Patients joined the protest outside the pharmacy this morning, as well as by signing a petition and using social media.

‘So many of them say, “but Reena, I've been coming to you for years, and you're busier than ever, how can they be closing you down”?

‘[And] I have to say: “look, they're not closing me down, but what they are doing is squeezing our funding”.

‘The government… gives us little piecemeal pots of money for core services. But they're not fixing the core contract and underfunding of that core contract, which represents probably about 95% of our activity in a pharmacy,’ she told The Pharmacist.

The pharmacy has been in her family for 45 years, but Ms Barai said that the current situation was particularly challenging, with pharmacy teams under financial pressure, suffering from burnout after staying open during the pandemic, and now being asked to deliver new services.

She told The Pharmacist that as an established business, she was more able to cover costs ‘in hope that there will be better times’.

However, she recognised that ‘other’s cant – people with new businesses, new loans, or multiple pharmacies – they can't take those hits’.

‘The cash flow gets tighter and tighter, month in month out, and it's unsustainable to run a business in that kind of environment,’ added Ms Barai.

Keith McElrea, of Whithorn Pharmacy in the Sothern Machars, Scotland, said his pharmacy had considered turning out the shop floor lights, but after some team members had health and safety concerns, they opted for the whole team to dress in black, ‘as a symbolic protest’.

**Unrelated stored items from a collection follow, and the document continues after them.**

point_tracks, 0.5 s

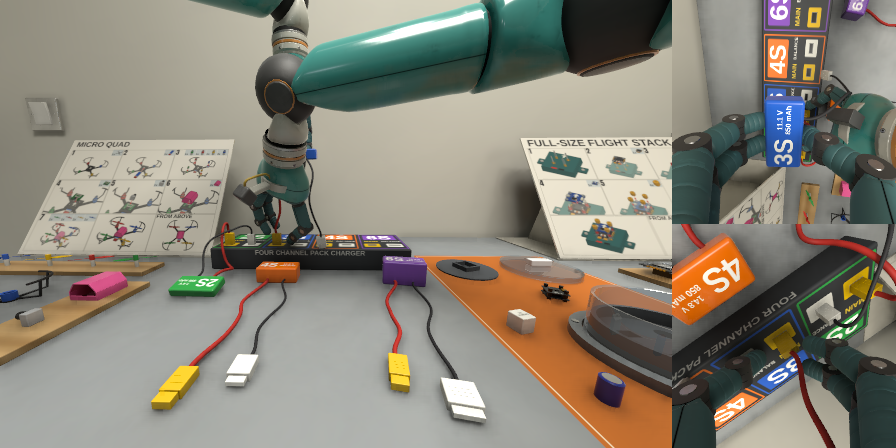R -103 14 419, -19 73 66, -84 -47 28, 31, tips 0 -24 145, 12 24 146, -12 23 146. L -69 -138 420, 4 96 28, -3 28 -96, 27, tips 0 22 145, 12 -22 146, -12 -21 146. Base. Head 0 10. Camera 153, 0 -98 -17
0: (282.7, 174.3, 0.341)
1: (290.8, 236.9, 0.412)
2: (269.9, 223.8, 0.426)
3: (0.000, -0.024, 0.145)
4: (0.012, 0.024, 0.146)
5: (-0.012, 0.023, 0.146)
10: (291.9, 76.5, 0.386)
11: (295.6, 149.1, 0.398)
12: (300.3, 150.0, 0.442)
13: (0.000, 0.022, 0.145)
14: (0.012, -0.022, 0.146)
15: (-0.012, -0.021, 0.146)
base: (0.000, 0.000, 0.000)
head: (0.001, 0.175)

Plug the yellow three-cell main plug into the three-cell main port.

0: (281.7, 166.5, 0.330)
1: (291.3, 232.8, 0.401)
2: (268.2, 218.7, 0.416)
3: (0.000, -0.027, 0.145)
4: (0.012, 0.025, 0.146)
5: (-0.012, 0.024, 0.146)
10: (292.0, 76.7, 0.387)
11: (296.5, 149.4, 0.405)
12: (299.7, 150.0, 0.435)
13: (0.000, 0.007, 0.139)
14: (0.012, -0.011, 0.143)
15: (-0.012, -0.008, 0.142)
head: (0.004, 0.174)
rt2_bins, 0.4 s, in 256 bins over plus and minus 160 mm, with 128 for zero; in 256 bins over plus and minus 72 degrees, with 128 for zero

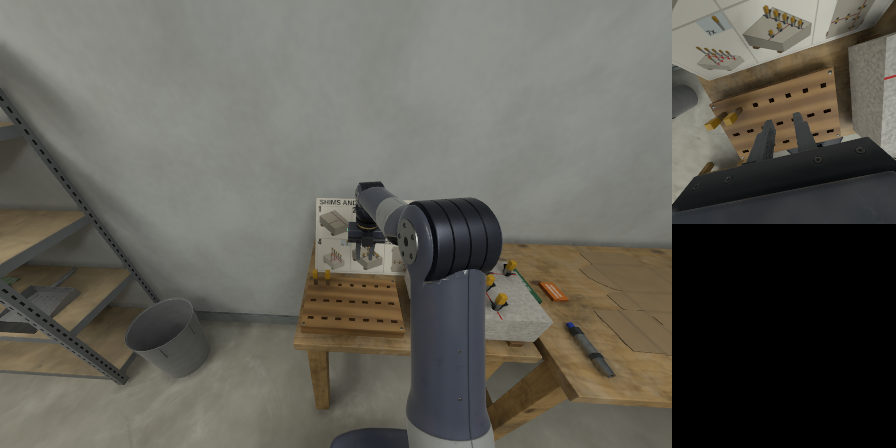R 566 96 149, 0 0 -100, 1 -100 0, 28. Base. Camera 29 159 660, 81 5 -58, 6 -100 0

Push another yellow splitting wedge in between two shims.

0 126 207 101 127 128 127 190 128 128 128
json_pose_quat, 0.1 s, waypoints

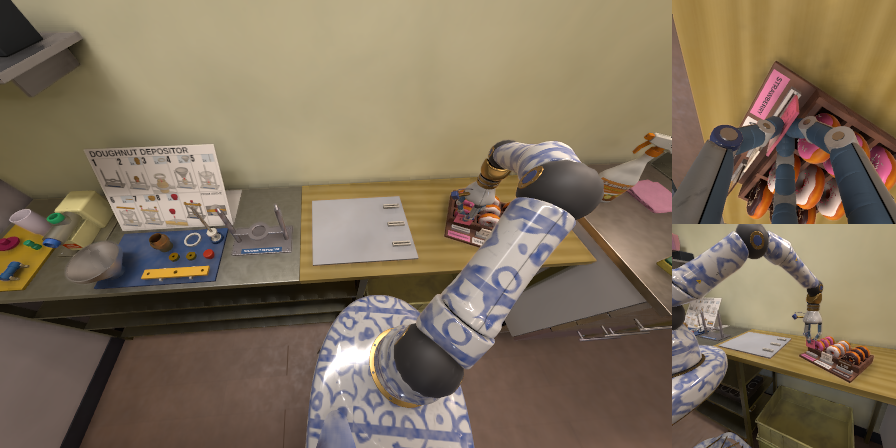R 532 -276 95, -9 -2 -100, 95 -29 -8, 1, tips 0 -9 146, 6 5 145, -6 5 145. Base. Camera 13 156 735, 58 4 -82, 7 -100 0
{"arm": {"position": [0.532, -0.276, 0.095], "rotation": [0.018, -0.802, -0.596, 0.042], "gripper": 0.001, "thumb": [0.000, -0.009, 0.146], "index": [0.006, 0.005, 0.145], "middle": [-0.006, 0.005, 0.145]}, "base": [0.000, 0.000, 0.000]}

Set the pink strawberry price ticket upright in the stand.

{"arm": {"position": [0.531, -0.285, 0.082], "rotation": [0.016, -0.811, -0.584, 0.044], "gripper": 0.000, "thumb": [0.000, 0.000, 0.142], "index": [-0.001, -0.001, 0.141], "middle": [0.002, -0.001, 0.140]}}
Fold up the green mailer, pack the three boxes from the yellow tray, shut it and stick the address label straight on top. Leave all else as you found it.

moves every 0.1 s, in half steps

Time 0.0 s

He told how his team were hoping to highlight ‘the chronic and ongoing underfunding of community pharmacy’ which he said had ‘left us and other pharmacies having to subsidise’ the delivery of NHS services.

‘It’s not right that small independent contractors should be left funding what is the NHS job to fund,’ he told The Pharmacist.

He described how increasing costs and inflation had ‘wiped £50,000 of reserves off one of our companies’, while ‘we had to take £30,000 of increased overdraft out just to cover the increased cost of medicines over a four-month period’.

Mr McElrea also pointed to the latest minimum wage increase as of the start of April – something he said pharmacies have had ‘no extra funds as yet to cover’.

‘We've had to meet that out of our own pockets, because the funding model hasn't been revised to allow for that,’ he added, pointing to the ongoing delays to the pharmacy contract.

Concerningly, he said his team had cut staffing ‘by 15%’ and reduced opening hours ‘by 9% across two of our branches’.

‘It's just a totally untenable situation,' he said. 'Pharmacies are at breaking point and we need additional funding now.’

Mr McElrea added: ‘I would like to see those that make the decisions having a bit of a reality check about what the costs of running a community pharmacy are these days, and a realisation that what they're paying us doesn't come close to covering it.

‘It is not right in any measure that pharmacies should be paying for NHS services. And that's where we are at the moment. We are paying to provide those to our patients, and our businesses are making a loss because of that.’

Earlier today it was revealed that almost two-thirds of pharmacies have cut their opening hours since 2015 due to funding pressures, according to analysis by the NPA.

And last week exclusive analysis from The Pharmacist showed a net loss of more than 1,200 community pharmacies in England between 2019 and 2024.